(no title)
dps | 6 years ago
Thanks for the questions. We have testing procedures and deploy mechanisms that enable us to ship hundreds of deploys a week safely, including many which touch our infrastructure. For example, we do a fleetwide version rollout in stages with a blue/green deploy for typical changes.
In this case, we identified a specific code path that we believed had a high potential to cause a follow-up incident soon. The course of action was reviewed by several engineers; however we lacked an efficient way to fully validate this change on the order of minutes. We're investing in building tooling to increase robustness in rapid response mechanisms and to help responding engineers understand the potential impact of configuration changes or other remediation efforts they're pushing through an accelerated process.
I think our engineers’ approach was strong here, but our processes could have been better.
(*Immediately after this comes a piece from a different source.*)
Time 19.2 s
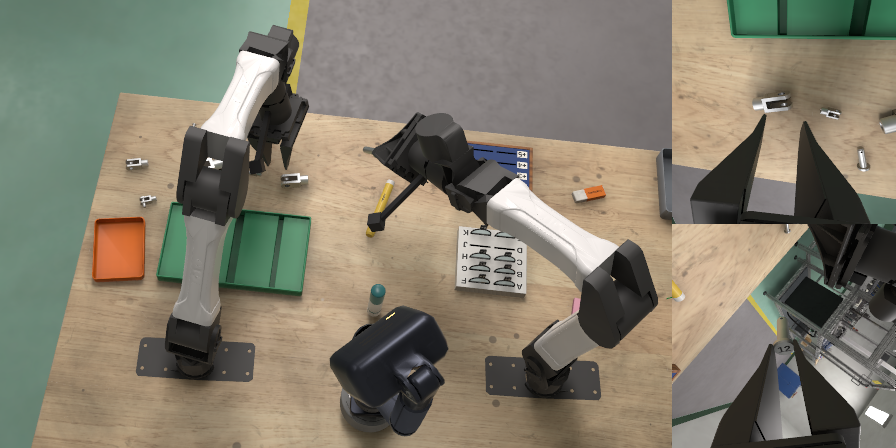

Our continuing remediation efforts are focused there.
ssalazars|6 years ago
I hope that lessons are learned from this operational event, and invest towards building metrics and tooling that allows you to, first of all, prevent issues, and second, shorten the outage/mitigation times in the future.
I'm happy you guys are being open about the issue, and taking feedback from people outside your company. I definitely applaud this.
tus88|6 years ago
That seems like a lot of change in a week, or does deploys mean something else like customer websites being deployed?
tschwimmer|6 years ago
nialldalton|6 years ago
From the description/comment it also sounds like the database operates directly on files rather than file leases as there's no notion of a separate local - cluster-scoped - byte-level replication layer below it. Harder to shoot a stateful node.. And sounds like it's tricky to externally cross-check various rates, i.e. monitor replication RPCs and notice that certain nodes are stepping away from the expected numbers without depending on the health of the nodes themselves.
Hopefully the database doesn't also mix geo-replication for local access requirements / sovereignty in among the same mechanisms too.. rather than separating out into some aggregation layers above purely cluster-scoped zones!
Of course, this is all far far easier said than done given the available open source building blocks. Fun problems while scaling like crazy :)